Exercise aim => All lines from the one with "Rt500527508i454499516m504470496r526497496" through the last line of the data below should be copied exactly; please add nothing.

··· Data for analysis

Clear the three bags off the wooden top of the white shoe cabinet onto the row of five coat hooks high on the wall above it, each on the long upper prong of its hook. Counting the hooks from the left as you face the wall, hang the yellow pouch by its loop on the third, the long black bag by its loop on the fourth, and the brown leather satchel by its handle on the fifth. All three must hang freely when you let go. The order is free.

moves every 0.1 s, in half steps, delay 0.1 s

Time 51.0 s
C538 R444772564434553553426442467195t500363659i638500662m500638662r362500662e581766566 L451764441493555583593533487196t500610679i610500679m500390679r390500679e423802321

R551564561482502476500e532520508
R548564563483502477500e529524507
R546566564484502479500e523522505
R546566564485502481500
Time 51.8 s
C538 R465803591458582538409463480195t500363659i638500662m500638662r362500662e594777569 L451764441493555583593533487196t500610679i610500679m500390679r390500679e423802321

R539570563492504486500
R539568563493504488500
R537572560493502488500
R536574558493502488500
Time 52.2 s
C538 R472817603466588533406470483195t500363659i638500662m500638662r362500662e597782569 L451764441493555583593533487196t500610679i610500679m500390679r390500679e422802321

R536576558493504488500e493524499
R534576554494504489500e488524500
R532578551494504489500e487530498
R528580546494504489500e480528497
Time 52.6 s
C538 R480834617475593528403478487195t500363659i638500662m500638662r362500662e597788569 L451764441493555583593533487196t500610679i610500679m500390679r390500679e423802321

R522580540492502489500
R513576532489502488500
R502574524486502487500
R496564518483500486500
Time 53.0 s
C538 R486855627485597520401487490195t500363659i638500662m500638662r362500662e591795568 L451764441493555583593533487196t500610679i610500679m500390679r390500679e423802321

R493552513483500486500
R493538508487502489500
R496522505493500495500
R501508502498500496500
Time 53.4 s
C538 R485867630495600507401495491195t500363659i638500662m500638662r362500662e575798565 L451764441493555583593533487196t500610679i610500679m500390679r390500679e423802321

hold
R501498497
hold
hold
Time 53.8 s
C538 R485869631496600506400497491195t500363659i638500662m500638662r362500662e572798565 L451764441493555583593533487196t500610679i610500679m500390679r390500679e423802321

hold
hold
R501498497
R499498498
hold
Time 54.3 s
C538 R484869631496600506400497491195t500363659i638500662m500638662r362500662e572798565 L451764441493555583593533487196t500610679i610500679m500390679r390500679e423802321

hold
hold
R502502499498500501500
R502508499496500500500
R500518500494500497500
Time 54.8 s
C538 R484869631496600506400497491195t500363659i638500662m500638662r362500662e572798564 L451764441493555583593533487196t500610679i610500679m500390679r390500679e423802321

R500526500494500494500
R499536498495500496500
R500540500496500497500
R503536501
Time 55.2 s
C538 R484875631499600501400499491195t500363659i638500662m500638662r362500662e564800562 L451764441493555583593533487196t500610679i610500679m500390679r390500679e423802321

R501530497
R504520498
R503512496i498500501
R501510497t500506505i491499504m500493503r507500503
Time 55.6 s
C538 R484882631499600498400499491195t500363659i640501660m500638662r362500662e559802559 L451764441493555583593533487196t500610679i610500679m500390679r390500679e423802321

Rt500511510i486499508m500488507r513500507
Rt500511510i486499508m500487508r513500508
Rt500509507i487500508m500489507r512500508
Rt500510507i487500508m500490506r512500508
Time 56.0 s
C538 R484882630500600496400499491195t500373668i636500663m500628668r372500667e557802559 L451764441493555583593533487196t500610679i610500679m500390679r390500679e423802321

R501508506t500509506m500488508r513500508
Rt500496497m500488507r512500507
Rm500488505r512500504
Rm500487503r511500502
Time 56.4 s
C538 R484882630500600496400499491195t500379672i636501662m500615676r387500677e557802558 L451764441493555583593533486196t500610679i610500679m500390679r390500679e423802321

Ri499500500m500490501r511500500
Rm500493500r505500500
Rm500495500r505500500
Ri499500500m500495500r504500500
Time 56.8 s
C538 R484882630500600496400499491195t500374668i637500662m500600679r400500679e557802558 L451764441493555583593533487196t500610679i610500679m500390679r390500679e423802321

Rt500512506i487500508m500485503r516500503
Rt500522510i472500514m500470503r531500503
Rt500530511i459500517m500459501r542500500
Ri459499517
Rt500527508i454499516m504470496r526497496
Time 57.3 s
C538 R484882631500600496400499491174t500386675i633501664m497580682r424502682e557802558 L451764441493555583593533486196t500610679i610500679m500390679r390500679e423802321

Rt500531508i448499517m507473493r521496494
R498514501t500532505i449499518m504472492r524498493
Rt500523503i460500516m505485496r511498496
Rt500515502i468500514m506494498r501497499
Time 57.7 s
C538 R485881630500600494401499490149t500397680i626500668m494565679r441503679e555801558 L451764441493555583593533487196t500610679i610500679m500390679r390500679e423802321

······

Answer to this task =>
Rt500527508i454499516m504470496r526497496
Time 57.3 s
C538 R484882631500600496400499491174t500386675i633501664m497580682r424502682e557802558 L451764441493555583593533486196t500610679i610500679m500390679r390500679e423802321

Rt500531508i448499517m507473493r521496494
R498514501t500532505i449499518m504472492r524498493
Rt500523503i460500516m505485496r511498496
Rt500515502i468500514m506494498r501497499
Time 57.7 s
C538 R485881630500600494401499490149t500397680i626500668m494565679r441503679e555801558 L451764441493555583593533487196t500610679i610500679m500390679r390500679e423802321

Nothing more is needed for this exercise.